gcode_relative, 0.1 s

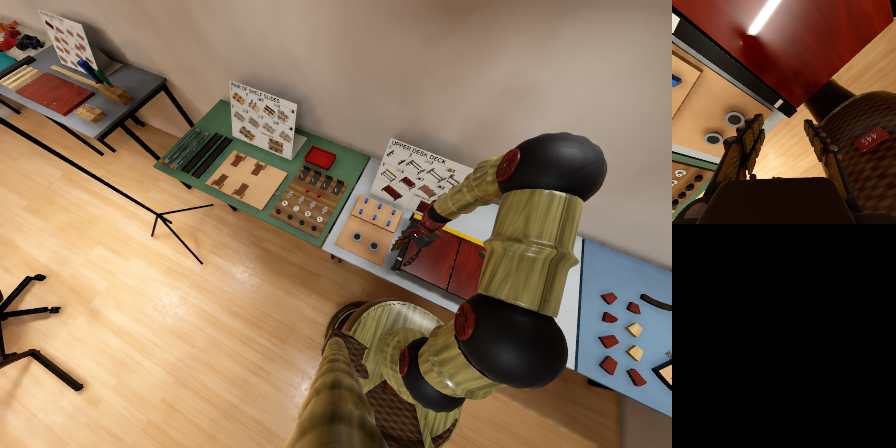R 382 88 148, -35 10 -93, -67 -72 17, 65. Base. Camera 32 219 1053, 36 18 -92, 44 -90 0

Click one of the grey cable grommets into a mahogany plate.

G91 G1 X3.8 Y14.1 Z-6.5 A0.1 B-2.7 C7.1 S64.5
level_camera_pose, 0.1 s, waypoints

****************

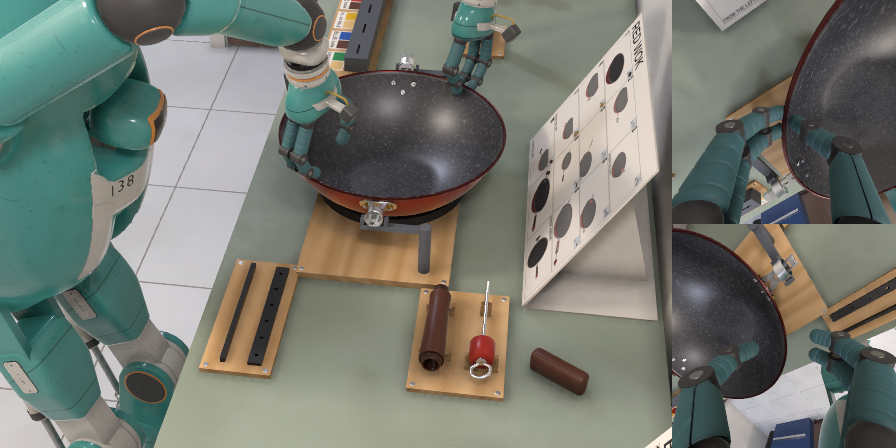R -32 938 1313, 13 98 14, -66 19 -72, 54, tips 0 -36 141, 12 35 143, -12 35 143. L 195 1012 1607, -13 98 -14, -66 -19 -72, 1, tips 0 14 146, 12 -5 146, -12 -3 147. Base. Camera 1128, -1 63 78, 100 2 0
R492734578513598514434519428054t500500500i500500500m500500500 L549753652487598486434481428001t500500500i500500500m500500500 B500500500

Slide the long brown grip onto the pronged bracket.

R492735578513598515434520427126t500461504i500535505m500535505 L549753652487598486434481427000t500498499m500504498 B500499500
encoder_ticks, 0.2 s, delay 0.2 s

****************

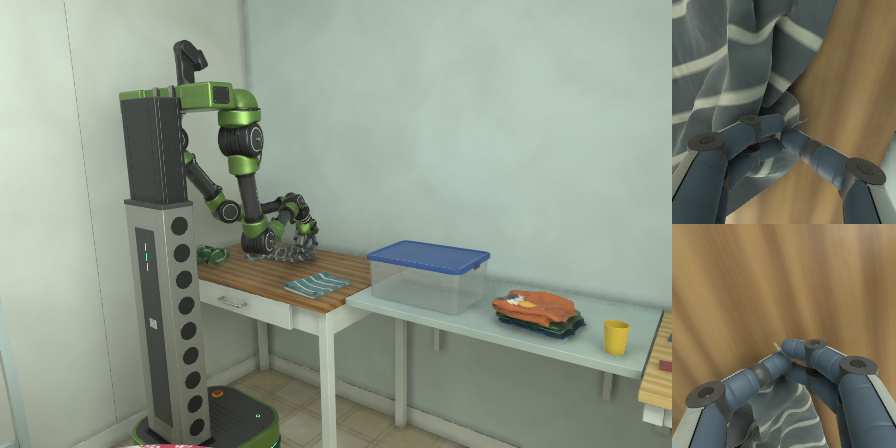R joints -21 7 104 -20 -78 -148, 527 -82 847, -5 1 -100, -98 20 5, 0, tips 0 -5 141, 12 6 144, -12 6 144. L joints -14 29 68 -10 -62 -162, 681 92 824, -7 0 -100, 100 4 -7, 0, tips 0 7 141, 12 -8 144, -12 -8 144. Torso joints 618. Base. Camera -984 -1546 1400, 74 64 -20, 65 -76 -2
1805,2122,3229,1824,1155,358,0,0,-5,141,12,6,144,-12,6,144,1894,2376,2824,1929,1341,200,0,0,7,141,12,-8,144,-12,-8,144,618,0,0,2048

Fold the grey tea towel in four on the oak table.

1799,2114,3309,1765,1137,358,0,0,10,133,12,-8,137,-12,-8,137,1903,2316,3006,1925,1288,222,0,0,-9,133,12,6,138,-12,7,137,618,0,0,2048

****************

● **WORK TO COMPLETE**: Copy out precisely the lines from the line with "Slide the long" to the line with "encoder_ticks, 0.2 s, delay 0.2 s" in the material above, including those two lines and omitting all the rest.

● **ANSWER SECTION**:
Slide the long brown grip onto the pronged bracket.

R492735578513598515434520427126t500461504i500535505m500535505 L549753652487598486434481427000t500498499m500504498 B500499500
encoder_ticks, 0.2 s, delay 0.2 s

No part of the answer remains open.